In Tian v Refinitiv Limited [2026] EWHC 1418 (KB), DHCJ Guy Vassall-Adams KC refused the claimant's applications for a private hearing and anonymity, and upheld the defendant's jurisdiction challenge on the basis that the claimant had allowed the four-month service deadline under CPR 7.5 to expire without taking any steps to serve the claim form.

The privacy applications

Wenjun Tian, who is identified in a public Administrative Court judgement relating to a National Crime Agency disclosure order, sought to challenge his entry on the World-Check database, a subscription-based database of politically exposed persons and individuals considered high risk for corruption, fraud, and money laundering. He applied for a private hearing, anonymity, and restrictions on access to the court file, citing risks to his physical safety and reputational harm.

Vassall-Adams KC rejected both the private hearing and anonymity applications, applying the established open justice principles summarised in Practice Guidance (Interim Non-Disclosure Orders) [2012] 1 WLR 1003. The court found that no exceptional circumstances existed justifying departure from the open justice principle and that the claimant had not provided clear and cogent evidence that his identification would create any objectively founded risk to his physical safety.

On the question of reputation, the court held that Article 8 reputational interests are not a trump card in the context of court proceedings and that open justice, Article 6, and Article 10 rights ordinarily prevail. Crucially, the claimant's name and the underlying allegations of fraud were already extensively in the public domain, including through a public Administrative Court judgement and widespread UK and international media reporting concerning the forfeiture of two Hampstead properties following a settlement with the NCA. The only concession made was a limited order redacting the claimant's home address from any documents made available from the court file.

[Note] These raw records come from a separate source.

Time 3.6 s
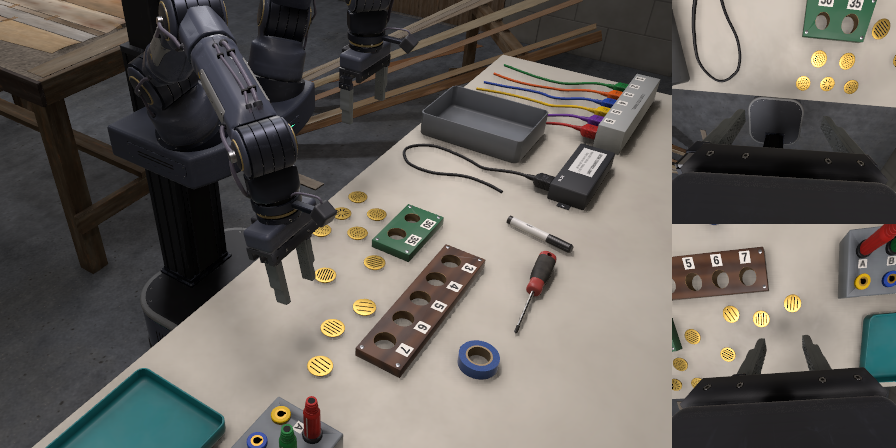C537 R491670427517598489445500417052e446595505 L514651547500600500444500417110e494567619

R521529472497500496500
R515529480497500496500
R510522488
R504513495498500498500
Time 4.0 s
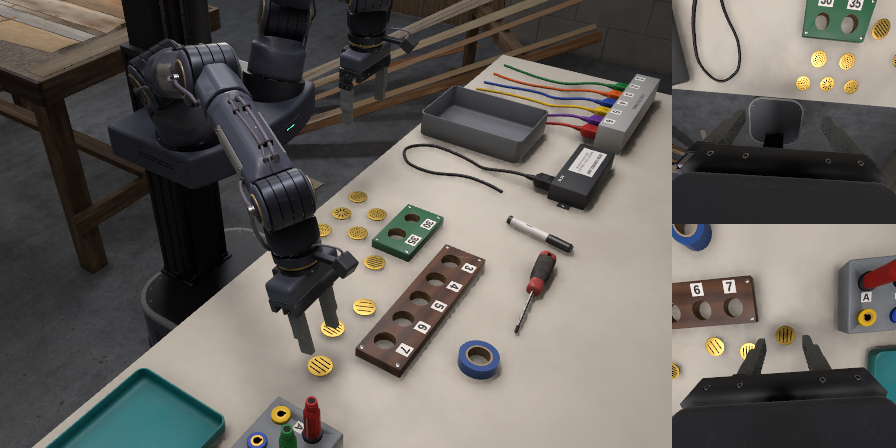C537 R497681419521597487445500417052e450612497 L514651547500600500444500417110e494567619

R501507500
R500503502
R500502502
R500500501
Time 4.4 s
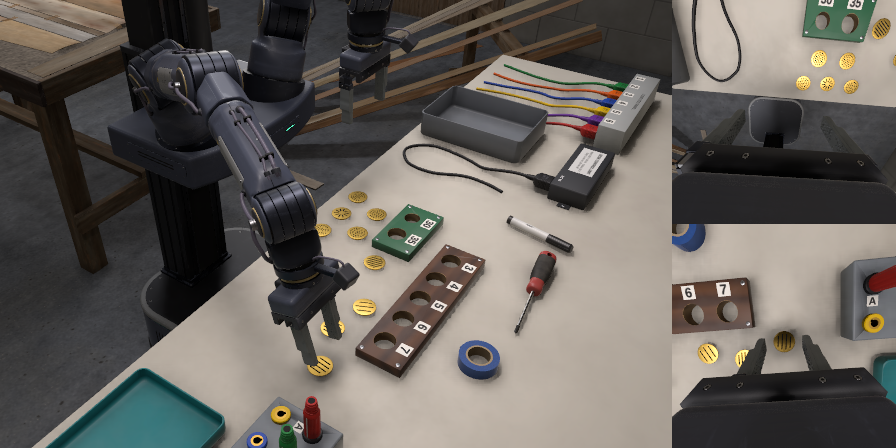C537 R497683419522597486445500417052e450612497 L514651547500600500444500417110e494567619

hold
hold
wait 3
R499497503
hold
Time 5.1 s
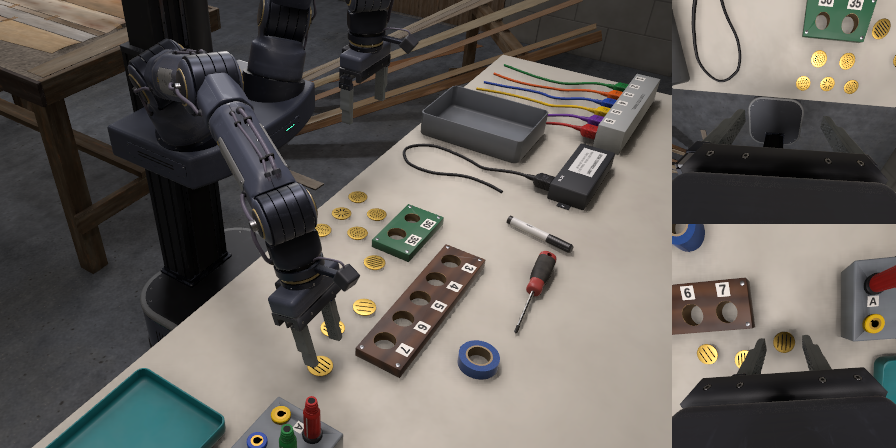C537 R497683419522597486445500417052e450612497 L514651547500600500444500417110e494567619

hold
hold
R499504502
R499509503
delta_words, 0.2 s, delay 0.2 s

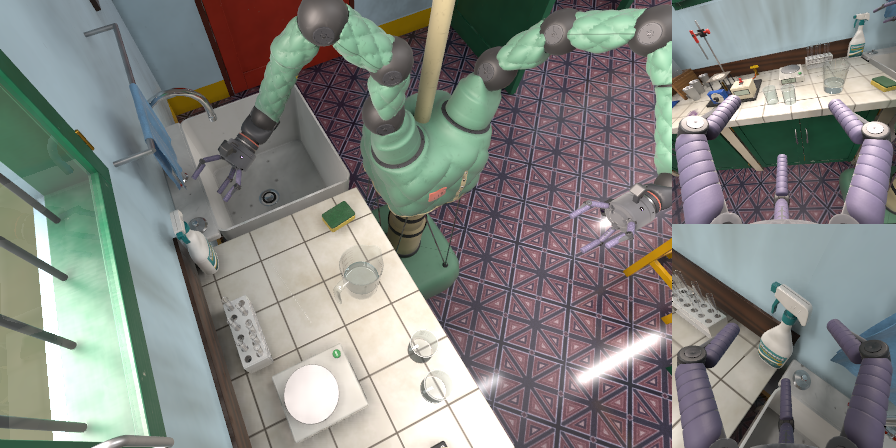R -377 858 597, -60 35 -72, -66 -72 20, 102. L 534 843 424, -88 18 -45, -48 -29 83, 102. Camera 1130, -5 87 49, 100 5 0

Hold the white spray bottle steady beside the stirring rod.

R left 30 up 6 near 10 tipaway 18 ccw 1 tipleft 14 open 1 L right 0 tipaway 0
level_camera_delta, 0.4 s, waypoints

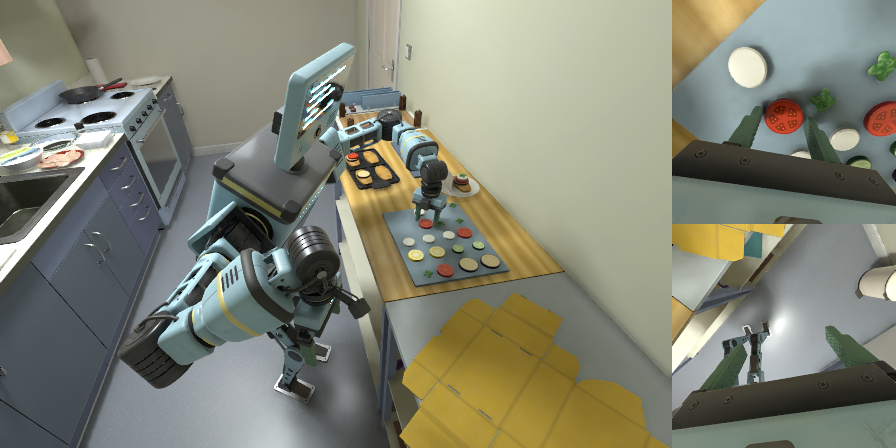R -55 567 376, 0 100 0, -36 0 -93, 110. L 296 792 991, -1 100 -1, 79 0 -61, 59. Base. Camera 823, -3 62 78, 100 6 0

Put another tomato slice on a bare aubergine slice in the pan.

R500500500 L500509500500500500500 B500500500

The jurisdiction application

The substantive issue turned on the claimant's failure to serve the claim form within the four-month period prescribed by CPR 7.5. The claim form was issued on 30 May 2025. The claimant took no steps to serve it before the 30 September 2025 deadline, apparently intending to pursue his Norwich Pharmacal application without notice to the defendant. The defendant first learned of the proceedings on 27 October 2025, after the deadline had already passed, and Refinitiv's solicitors made clear upon receiving documents by email on 6 November 2025 that no formal service had taken place.

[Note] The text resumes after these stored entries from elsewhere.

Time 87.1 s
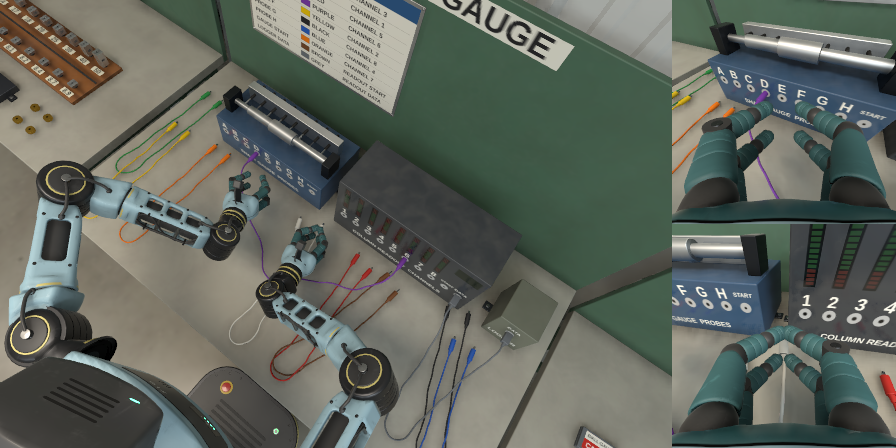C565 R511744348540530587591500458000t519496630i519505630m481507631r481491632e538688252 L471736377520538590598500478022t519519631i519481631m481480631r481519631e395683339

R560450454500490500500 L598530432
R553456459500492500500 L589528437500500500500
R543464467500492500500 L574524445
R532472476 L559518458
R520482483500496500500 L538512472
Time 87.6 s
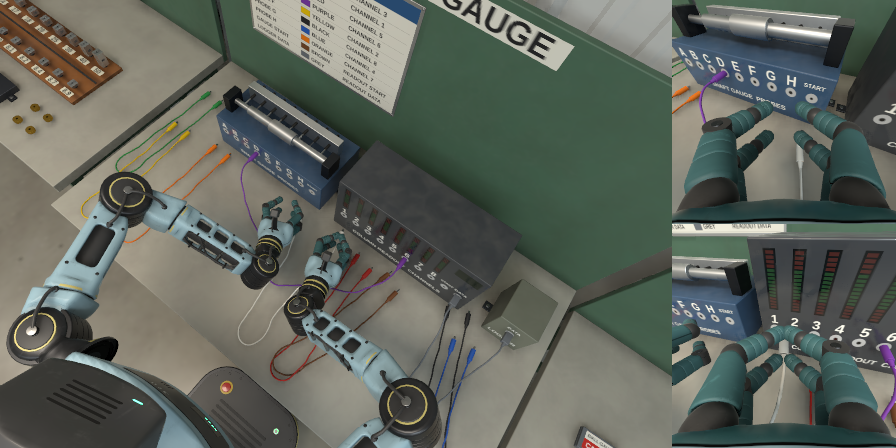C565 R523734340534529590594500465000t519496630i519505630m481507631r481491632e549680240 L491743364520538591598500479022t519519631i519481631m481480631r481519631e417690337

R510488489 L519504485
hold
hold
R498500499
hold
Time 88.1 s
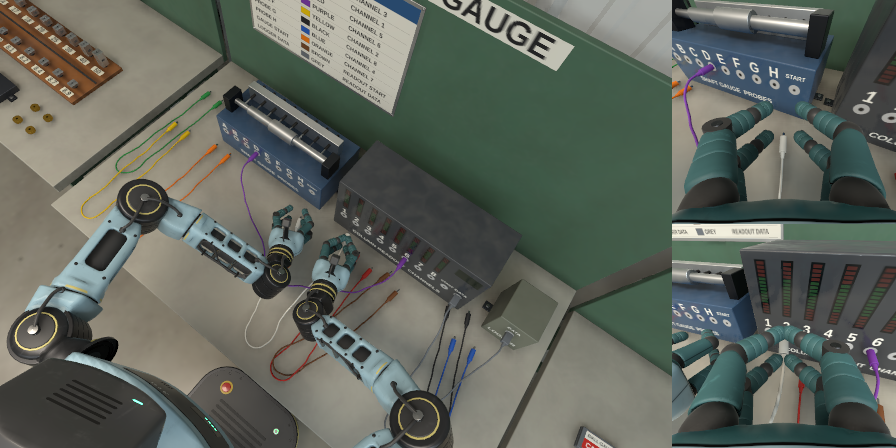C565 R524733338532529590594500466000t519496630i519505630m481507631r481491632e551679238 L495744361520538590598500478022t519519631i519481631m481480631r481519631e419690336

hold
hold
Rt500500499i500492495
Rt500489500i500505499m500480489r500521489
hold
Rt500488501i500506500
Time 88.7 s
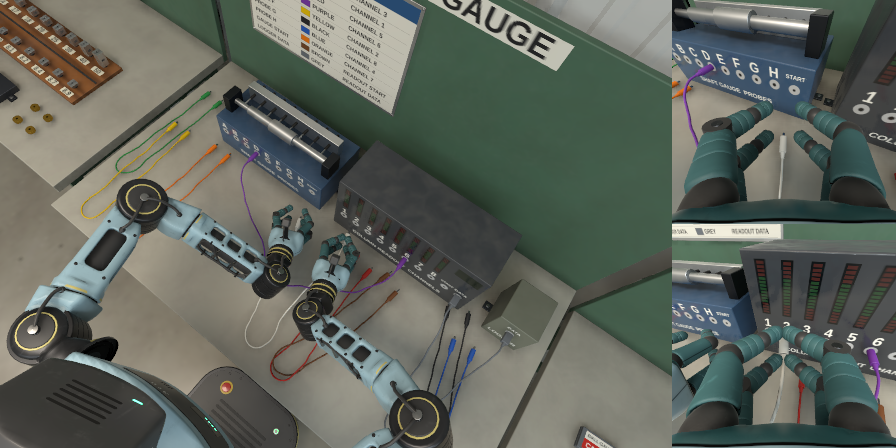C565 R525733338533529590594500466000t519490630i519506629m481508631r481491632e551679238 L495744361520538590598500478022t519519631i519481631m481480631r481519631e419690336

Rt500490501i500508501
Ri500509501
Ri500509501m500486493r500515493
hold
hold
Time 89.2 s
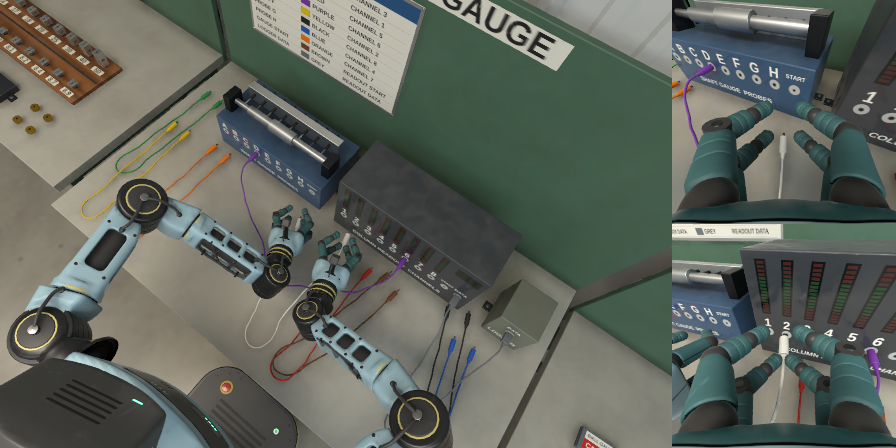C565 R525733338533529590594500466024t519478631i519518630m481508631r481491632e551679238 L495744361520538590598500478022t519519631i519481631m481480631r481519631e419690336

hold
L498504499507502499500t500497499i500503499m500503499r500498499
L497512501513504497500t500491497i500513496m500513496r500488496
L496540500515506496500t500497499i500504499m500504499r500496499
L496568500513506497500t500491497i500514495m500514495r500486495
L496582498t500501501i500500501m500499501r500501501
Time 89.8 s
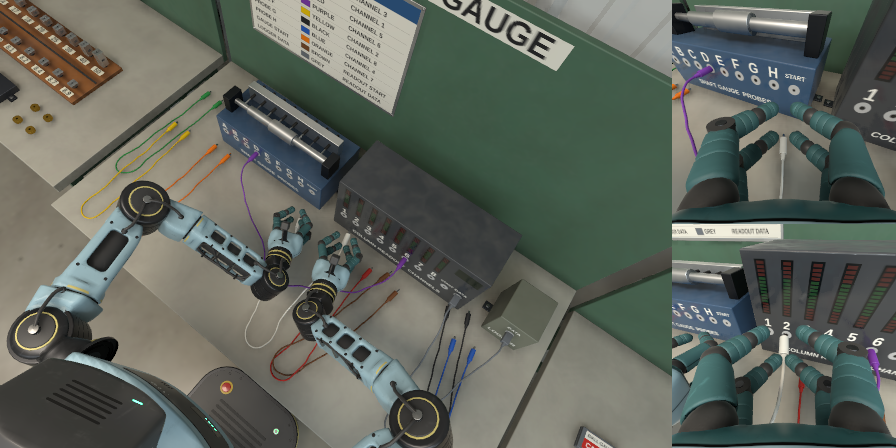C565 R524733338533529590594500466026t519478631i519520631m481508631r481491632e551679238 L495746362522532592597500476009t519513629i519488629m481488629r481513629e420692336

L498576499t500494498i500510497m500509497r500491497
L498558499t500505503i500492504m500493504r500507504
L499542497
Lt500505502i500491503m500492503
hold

The court disposed of several attempted routes to rescue the claim. An application under CPR 7.6 for an extension of time had never been made and, in any event, the claimant had taken no steps whatsoever to effect service, failing the requirement to have taken "all reasonable steps". The court held that CPR 6.15, which permits service by an alternative method, had no application to the retrospective validation of a claim form served out of time; that power existed exclusively under CPR 7.6. The court further held, applying Godwin v Swindon Borough Council [2002] 1 WLR 997, that CPR 6.16's power to dispense with service in exceptional circumstances could not be invoked to circumvent the strict requirements of CPR 7.6(3), and that no exceptional circumstances existed in any event.

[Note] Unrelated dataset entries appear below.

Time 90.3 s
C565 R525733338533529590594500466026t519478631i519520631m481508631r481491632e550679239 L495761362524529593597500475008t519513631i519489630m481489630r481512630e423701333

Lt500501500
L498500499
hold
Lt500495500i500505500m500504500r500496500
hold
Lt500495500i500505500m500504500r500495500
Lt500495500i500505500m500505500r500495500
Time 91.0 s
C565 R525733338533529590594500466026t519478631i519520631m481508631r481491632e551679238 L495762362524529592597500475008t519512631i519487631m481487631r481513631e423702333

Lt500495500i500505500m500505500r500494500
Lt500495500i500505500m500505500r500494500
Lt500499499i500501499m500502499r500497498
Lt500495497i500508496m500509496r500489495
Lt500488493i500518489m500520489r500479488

The court also addressed the defendant's failure to file an acknowledgment of service before challenging jurisdiction, holding that no such obligation arises where a claim form has never been validly served, following the Court of Appeal's recent decisions in Robertson v Google LLC [2025] EWCA Civ 1262 and Bellway Homes Limited [2025] EWCA Civ 1347.

The claimant's apparent belief that he was entitled to proceed without notice was described as a "misuse of the court's process", there being no risk the defendant could have taken steps to frustrate any eventual order. The jurisdiction application succeeded and judgement was entered for the defendant.